A confusion in the Derivation of Lorentz Transformation 
My doubt is in the equation (1) and (2). Aren't x,y and z also the radiuses?
EDIT
Thank you guys for trying to give a wonderful explanation but I figured out the answer myself and it was just my silly interpretation. I thought the the value of ct on x axis would be equal to ct and forgot that the value is given by a perpendicular and not an arc (of the sphere). I was thinking that where the sphere touches x axis, that is the value of ct but it isn't. The value of ct for x is given by a point on the axis that lies perpendicular to the axis.
 A: Think of the coordinates as a single object: $\mathbf{x}=\left(x,\,y,\,z\right)$. 
A point $P$ located at $\mathbf{P}=\left(a,\,b,\,c\right)$ would look like this:

Now what is the distance from the origin ($\mathbf{x}=(0,\,0,\,0)$) and $\mathbf{P}$? For this we need to use the Pythagorean theorem: the square of the diagonal is equal to the sum of the squares of the sides (e.g., $d^2=x^2+y^2+z^2$). In 2 dimensions, this is done by

$$a^2+b^2=c^2 \leftrightarrow x^2+y^2=r^2$$
But if we wanted to find the distance from some point that isn't the origin, we use
$$r^2=\left(x-x_0\right)^2+\left(y-y_0\right)^2$$
where $x,\,y$ are the positions of the point and $x_0,\,y_0$ the reference position. In the subsequent discussion, $x_0=y_0=0$.
In 3D, we can actually do the above 2D slice twice. Solve for $r$ in the $x$-$y$ plane and then solve for $d$ in the $r$-$z$ plane (using $x=a$, $y=b$, and $z=c$):
$$
r^2=a^2+b^2\to r=\sqrt{a^2+b^2}
$$
$$
d^2=r^2+c^2\to d^2=\left(\sqrt{a^2+b^2}\right)^2+c^2=a^2+b^2+c^2
$$
We could also have done this in the $y$-$z$ plane first:
$$
r^2=b^2+c^2\to r=\sqrt{b^2+c^2}
\\
d^2=r^2+a^2\to d^2=\left(\sqrt{b^2+c^2}\right)^2+a^2=a^2+b^2+c^2
$$
so clearly the ordering of it doesn't matter, we get $d=\sqrt{a^2+b^2+c^2}$ as the distance from the origin to the point $P$ when doing it both ways.

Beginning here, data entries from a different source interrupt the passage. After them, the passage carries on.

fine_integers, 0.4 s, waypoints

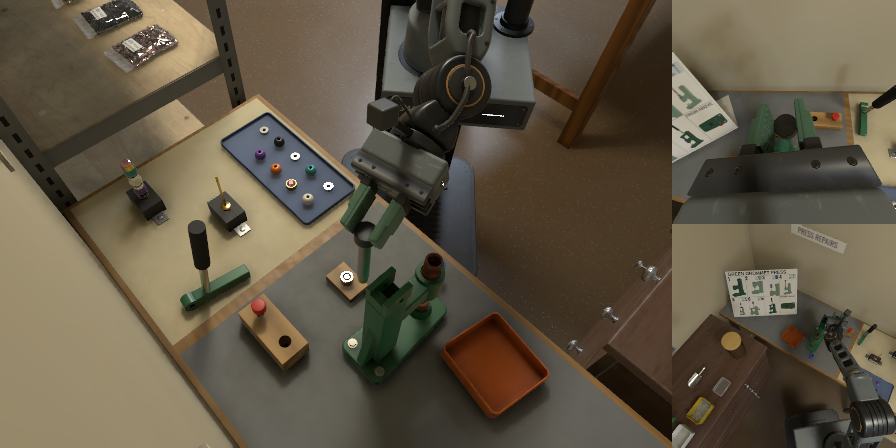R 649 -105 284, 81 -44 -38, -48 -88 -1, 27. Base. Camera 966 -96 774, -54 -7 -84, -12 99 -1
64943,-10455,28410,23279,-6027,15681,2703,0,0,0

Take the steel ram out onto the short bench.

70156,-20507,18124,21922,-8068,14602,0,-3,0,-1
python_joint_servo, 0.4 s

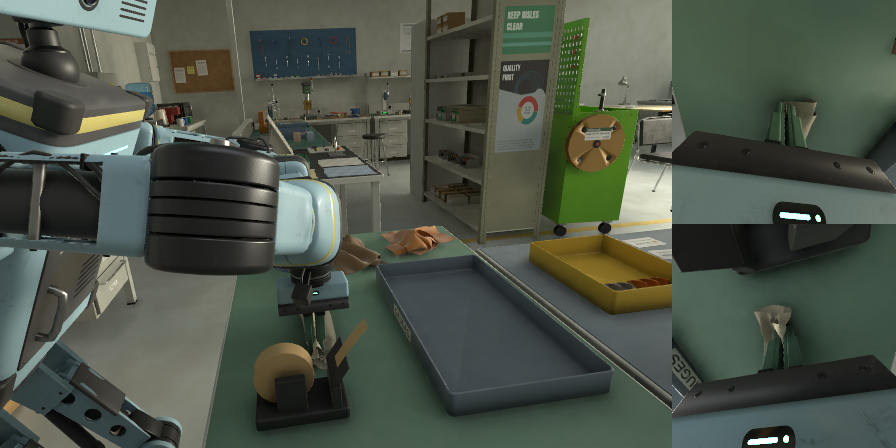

Next, what happens if we let $y=b\to y=-b$? Since we take the square of $y$, we get $y^2=\left(-b\right)^2=+b^2$ which doesn't change anything, our distance is still $d=\sqrt{a^2+b^2+c^2}$. The same thing happens if we swap the other values for their negatives. That means that there are at least 8 points $P$ that have identical distances from the origin.
Let's try using some values, just to get an idea here. Suppose we let $\mathbf{P}=\left(1,2,2\right)$. The distance $d$ is then
$$d=\sqrt{1^2+2^2+2^2}=\sqrt{1+4+4}=\sqrt{9}=3$$
If we consider a sphere with constant radius (i.e., $d$ does not change), then if we change $x=1\to x=0$ we must have that 
$$\sqrt{y^2+z^2}=3$$
 Obviously $y=z=3=d$ is not a solution because 
$$\sqrt{3^2+3^2}=\sqrt{9+9}=\sqrt{18}>4>d$$
Equally as well, $x=y=z=3=d$ is not a valid solution because
$$\sqrt{3^2+3^2+3^2}=\sqrt{9+9+9}=\sqrt{27}>5>d$$
So clearly $x,\,y,\,z$ are not also the radius. Individually, the values could be the radius, but that would require the other two values being zero:
$$\sqrt{3^2+0^2+0^2}=\sqrt{9+0+0}=\sqrt{9}=3=d$$
A: The radius is the distance from the origin to any point on the sphere at time ct. If you measure this distance along the $x$ axis then the radius vector is $(ct, 0, 0)$. Likewise, measured along the $y$ axis the radius vector would be $(0, ct, 0)$ and along the $z$ axis it would be $(0, 0, ct)$. However if you measure to some point that doesn't lie on any of the three axes the radius vector would be $(x, y, z)$ where the three numbers $x$, $y$ and $z$ are related by:
$$x^2 + y^2 + z^2 = (ct)^2 $$